Как и думал адмирал, толковых решений в сложившейся ситуации предложено не было. Были высказаны мнения, что лучше уходить, если отпускают, говорили и о том, чтобы ударить по французам, которые обнаглели и еще много чего сказанного по-пустому. Но было важно даже психологически, разделить ответственность за принятые решения, что и было сделано, когда предложения адмирала были приняты единогласно.
Почти сутки флоты маневрировали, турки пытались выйти в открытое море, но после непродолжительных обменах пушечными залпами, забились в заливе Сароникос у мыса Капо-Скилли [название мыса Скилион в XVIII в.]. Неприятельский флот не выходил, а и французы немного подтянулись и своим присутствием, которое было не столь и внушительным, скорее политическим и нервозным, стесняли возможности маневра для кораблей Мишукова. Русский флот просто подталкивали к сражению, причем не к линейному бою, а к свалке.
Под самое утро были спущены порядка двух десятков лодок, которые на всех порах устремились к неприятелю, благоприятствовал ветер, но и матросы на веслах подталкивали свои одно парусные суденышки вперед. Вместе с тем, три линейных корабля, без каких-либо огней, выстроились в линию напротив выхода из залива Сароникос и стали выжидать. Задача была ударить всеми орудиями с бортов «в ту степь», для отвлечения неприятеля от реальной опасности.
Вместе с лодками, груженными порохом и под управлением матросов в бой устремились и четыре корабля-брандера.
Лодки уже приближались к турецким кораблям, как там началась суета, а у тех вымпелов, что стояли боком к выходу из залива, стали в ночном, или уже предрассветном сумраке, одна за другой выкатываться пушки. Русские линейные корабли открыли огонь.

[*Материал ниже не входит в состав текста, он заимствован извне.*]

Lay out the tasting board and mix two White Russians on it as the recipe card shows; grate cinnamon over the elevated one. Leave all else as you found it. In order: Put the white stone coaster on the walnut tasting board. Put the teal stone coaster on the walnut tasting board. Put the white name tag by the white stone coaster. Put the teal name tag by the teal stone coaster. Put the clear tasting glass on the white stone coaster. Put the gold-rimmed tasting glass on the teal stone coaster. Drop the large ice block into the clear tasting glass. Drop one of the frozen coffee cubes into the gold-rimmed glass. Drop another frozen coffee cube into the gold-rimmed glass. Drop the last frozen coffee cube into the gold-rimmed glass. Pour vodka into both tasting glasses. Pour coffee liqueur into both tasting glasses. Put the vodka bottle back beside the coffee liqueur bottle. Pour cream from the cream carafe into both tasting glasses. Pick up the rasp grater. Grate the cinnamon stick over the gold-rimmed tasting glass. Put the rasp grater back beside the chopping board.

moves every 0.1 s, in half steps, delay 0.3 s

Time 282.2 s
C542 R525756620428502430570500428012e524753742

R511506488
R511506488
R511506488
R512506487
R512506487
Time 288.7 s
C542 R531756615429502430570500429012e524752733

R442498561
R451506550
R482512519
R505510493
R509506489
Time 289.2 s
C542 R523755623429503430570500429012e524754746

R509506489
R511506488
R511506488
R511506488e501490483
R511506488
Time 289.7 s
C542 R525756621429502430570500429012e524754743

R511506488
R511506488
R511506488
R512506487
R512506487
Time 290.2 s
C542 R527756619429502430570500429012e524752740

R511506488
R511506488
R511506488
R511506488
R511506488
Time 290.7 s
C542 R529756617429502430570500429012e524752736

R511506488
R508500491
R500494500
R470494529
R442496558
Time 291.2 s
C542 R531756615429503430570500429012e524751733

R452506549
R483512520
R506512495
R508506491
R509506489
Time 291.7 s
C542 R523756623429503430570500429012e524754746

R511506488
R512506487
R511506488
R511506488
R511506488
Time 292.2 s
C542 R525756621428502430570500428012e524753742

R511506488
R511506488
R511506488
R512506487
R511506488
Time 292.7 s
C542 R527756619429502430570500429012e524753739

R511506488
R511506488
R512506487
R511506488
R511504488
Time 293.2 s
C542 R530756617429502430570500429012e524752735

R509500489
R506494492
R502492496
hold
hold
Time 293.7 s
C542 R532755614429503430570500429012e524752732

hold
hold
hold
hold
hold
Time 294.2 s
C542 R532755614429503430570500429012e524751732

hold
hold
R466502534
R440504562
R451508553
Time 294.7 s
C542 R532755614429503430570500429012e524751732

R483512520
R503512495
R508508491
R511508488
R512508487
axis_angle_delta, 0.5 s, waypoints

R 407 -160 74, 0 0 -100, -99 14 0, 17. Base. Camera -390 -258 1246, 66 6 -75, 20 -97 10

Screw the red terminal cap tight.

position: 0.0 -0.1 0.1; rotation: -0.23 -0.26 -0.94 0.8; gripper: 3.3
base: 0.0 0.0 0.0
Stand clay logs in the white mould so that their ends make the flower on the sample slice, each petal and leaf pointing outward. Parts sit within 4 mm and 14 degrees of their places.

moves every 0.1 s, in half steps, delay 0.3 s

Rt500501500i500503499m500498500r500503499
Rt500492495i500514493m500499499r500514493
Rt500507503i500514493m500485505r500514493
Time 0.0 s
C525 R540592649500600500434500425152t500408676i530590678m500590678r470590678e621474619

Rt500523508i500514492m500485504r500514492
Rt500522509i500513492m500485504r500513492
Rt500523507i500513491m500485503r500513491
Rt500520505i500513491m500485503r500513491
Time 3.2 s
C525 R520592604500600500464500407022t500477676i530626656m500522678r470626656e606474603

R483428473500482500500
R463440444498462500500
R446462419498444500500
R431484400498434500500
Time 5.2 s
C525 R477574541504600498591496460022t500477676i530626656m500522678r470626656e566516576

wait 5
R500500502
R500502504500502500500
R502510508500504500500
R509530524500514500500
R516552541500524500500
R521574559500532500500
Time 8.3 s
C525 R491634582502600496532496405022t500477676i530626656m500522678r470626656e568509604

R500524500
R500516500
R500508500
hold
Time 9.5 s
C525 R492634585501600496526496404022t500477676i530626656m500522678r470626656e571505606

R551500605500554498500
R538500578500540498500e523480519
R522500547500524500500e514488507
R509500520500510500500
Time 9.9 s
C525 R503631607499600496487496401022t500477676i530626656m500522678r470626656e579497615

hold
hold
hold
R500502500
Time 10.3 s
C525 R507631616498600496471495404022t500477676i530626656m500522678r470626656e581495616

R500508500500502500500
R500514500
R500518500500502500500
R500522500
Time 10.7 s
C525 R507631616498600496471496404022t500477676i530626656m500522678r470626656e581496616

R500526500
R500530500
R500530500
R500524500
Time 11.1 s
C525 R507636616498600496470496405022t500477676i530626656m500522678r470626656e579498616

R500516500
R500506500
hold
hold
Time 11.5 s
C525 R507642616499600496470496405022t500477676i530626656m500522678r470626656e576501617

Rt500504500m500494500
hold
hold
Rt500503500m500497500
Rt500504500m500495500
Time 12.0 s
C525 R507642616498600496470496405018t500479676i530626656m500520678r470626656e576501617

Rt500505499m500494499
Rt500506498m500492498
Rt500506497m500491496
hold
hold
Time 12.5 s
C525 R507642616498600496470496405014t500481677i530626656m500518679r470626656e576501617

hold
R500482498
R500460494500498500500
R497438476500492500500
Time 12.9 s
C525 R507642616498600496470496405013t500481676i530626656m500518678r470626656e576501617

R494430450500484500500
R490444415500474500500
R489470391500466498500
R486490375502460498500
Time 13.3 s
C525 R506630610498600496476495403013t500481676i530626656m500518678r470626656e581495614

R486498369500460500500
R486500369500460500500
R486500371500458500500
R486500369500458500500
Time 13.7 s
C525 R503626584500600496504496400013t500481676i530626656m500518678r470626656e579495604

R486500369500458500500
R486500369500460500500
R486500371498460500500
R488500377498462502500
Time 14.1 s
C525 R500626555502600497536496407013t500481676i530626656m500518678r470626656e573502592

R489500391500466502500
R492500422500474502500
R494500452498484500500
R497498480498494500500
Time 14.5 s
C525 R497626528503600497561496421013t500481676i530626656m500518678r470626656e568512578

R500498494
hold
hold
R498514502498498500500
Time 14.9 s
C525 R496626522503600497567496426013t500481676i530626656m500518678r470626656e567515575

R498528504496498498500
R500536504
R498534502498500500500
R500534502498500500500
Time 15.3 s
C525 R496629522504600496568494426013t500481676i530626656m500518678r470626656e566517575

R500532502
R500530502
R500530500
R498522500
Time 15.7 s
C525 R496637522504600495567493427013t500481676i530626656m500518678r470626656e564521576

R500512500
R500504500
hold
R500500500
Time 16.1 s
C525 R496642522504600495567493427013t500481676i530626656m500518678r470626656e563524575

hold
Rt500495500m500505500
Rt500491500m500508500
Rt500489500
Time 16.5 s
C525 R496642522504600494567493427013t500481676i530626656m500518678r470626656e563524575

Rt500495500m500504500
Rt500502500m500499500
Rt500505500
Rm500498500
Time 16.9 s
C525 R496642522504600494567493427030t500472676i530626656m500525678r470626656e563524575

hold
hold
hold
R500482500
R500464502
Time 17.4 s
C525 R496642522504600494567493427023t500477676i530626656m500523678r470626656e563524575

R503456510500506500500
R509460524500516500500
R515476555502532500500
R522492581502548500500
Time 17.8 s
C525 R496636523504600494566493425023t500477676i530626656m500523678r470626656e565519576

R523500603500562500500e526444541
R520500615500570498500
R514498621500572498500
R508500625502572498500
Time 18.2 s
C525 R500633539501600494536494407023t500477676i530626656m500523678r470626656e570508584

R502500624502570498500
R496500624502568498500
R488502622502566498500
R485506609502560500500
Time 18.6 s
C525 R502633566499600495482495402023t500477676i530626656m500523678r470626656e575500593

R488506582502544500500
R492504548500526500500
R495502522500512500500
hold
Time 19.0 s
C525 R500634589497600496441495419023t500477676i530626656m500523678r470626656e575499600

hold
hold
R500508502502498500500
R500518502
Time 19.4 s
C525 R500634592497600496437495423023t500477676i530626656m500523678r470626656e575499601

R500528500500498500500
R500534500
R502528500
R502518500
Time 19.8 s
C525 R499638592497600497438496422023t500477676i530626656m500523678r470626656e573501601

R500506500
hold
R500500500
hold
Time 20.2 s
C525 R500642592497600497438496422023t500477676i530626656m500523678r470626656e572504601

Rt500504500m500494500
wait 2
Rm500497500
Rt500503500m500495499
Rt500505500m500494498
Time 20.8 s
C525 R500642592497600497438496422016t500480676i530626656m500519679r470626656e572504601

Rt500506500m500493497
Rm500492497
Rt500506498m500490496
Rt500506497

В ночи было вообще непонятным, куда долетают ядра, и насколько это опасно для турок, но грохот стоял, и паника у османов присутствовала, несмотря на буквально несколько попаданий.
До целей дошло только меньше половины лодок, два брандера-корабля были потоплены турками, но остальные отработали по турецкому флоту. Особо отличился корабль-брандер под началом капитана Василия Сергеевича Ильичева, который смог сцепиться с турецким линкором и взорвать свой корабль, от которого огонь быстро перекинулся и на турецкий вымпел. Команда, в большей части, успела прыгнуть в воду и даже спустить один ял, прежде чем разразился взрыв большой мощности.
От брандера огонь переметнулся и дальше, охватывая пламенем еще пять галер и три линейных кораблях неприятеля. Огонь переметнулся еще на ряд посудин, где команды имели успех в борьбе со стихией и выигрывали в битве за живучесть своих суден, стало ясно, что решающего значения предрассветная атака не принесла.
Весь русский флот, уже готовый к сражению, выдвинулся к месту пожарищ. И началась самая, что ни наесть свалка, которой так хотелось избежать. Русские корабли выходили на пистолетный выстрел и в упор, иногда раньше неприятеля, иногда с обменом ударов, били по туркам. Щепа разлеталась от любого попадания османского ядра, именно щепки от собственного корабля и причиняли больше вреда, чем само ядро. Палубы заливало кровью, но никто не сдавался.